Chip designer Advanced Micro Devices (AMD) said that it will acquire cloud Startup Pensando for 1.9 billion dollars. With this “mammoth” acquisition, it aims to boost its products in data centers and take advantage of the growing demand from the cloud and business sectors. AMD specifically stated that the value of the deal does not include working capital and other adjustments.
Pensando, which was founded in 2017 by a team of four former Cisco engineers, has Goldman Sachs as well as Microsoft’s Azure cloud module as well as its customers.
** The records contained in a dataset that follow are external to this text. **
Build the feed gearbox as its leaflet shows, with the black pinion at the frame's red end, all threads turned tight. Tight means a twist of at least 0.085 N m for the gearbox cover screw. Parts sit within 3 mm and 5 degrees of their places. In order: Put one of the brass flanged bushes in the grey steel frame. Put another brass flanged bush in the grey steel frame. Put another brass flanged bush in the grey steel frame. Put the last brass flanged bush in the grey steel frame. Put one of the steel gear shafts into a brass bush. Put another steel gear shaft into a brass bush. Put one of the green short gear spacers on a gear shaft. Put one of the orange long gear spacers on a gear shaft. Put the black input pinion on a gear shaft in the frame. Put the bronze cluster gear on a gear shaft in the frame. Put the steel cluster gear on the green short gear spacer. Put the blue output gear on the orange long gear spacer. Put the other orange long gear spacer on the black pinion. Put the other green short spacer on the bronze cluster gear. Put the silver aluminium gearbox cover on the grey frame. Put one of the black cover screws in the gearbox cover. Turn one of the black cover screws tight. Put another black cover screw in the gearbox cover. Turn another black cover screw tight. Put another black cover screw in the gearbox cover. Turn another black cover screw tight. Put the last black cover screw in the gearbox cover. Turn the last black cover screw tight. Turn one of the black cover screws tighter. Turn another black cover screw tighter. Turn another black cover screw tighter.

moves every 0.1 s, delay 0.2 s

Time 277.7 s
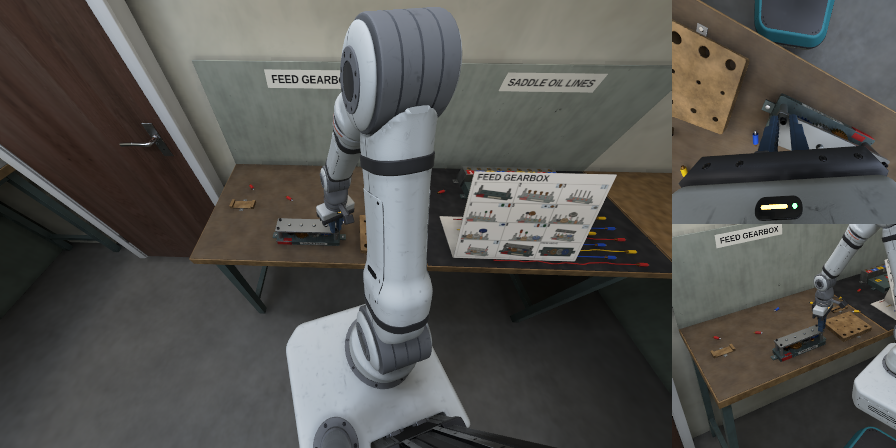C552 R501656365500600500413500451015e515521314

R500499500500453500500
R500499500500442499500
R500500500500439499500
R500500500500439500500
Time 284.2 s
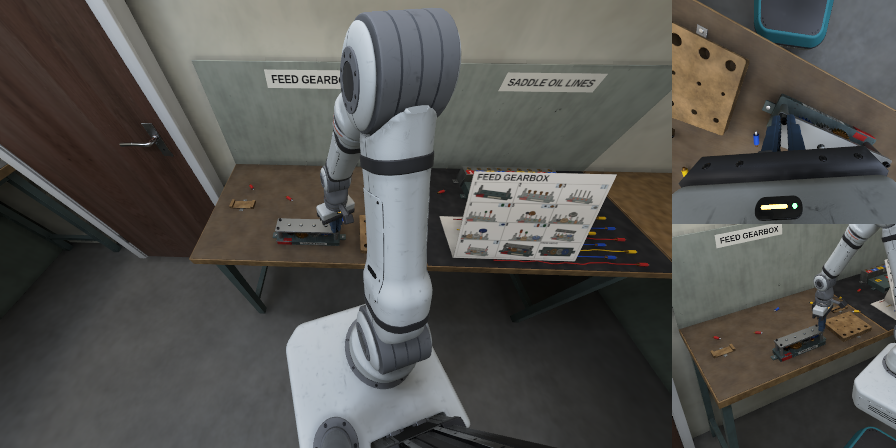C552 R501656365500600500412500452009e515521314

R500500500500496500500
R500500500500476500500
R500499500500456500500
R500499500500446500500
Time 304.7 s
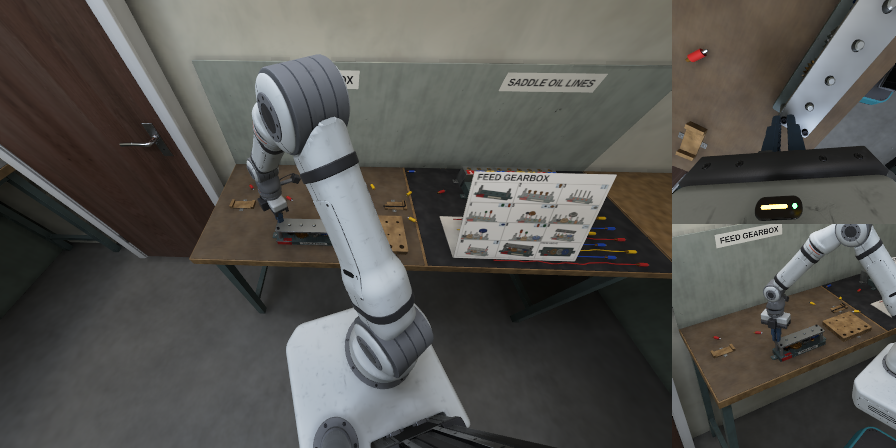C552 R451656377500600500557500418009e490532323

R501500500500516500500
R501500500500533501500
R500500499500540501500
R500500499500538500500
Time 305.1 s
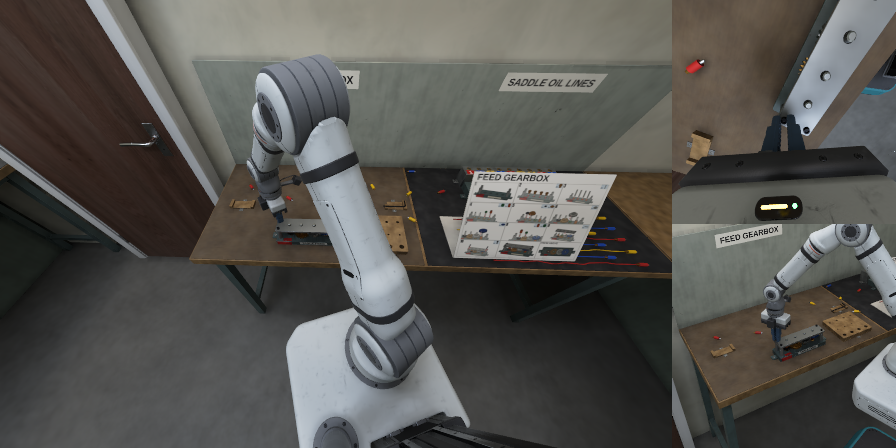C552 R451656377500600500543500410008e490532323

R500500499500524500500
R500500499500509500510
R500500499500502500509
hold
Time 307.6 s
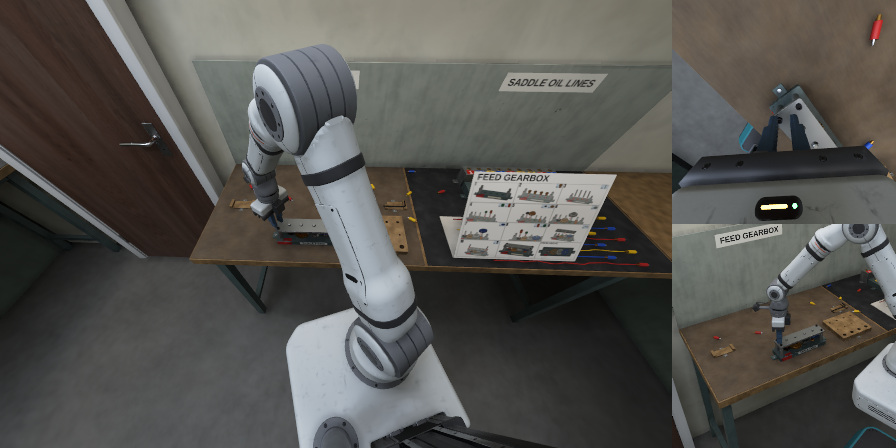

The Startup is building a fully programmable processor and software platform, which helps business customers and data centers operate more like cloud data centers, such as Amazon’s Amazon Web Services.
In cloud computing, customers can order as much computing power as they need in different parts of the world with a few clicks while the software takes care of the mechanical redistribution of data to the correct “physical machines.”
The lucrative chip business for data centers has a lot of competition against it like Intel and Nvidia. Just last month, in fact, Nvidia had released a new chip to accelerate AI operations in data centers.
The deal, which will allow AMD to add Pensando’s platform to its line of processors and graphics chips, is expected to be completed in the second quarter of 2022. Under its terms, both Pensando CEO Prem Jain and his team will be fully integrated into AMD’s Data Center Solutions Group.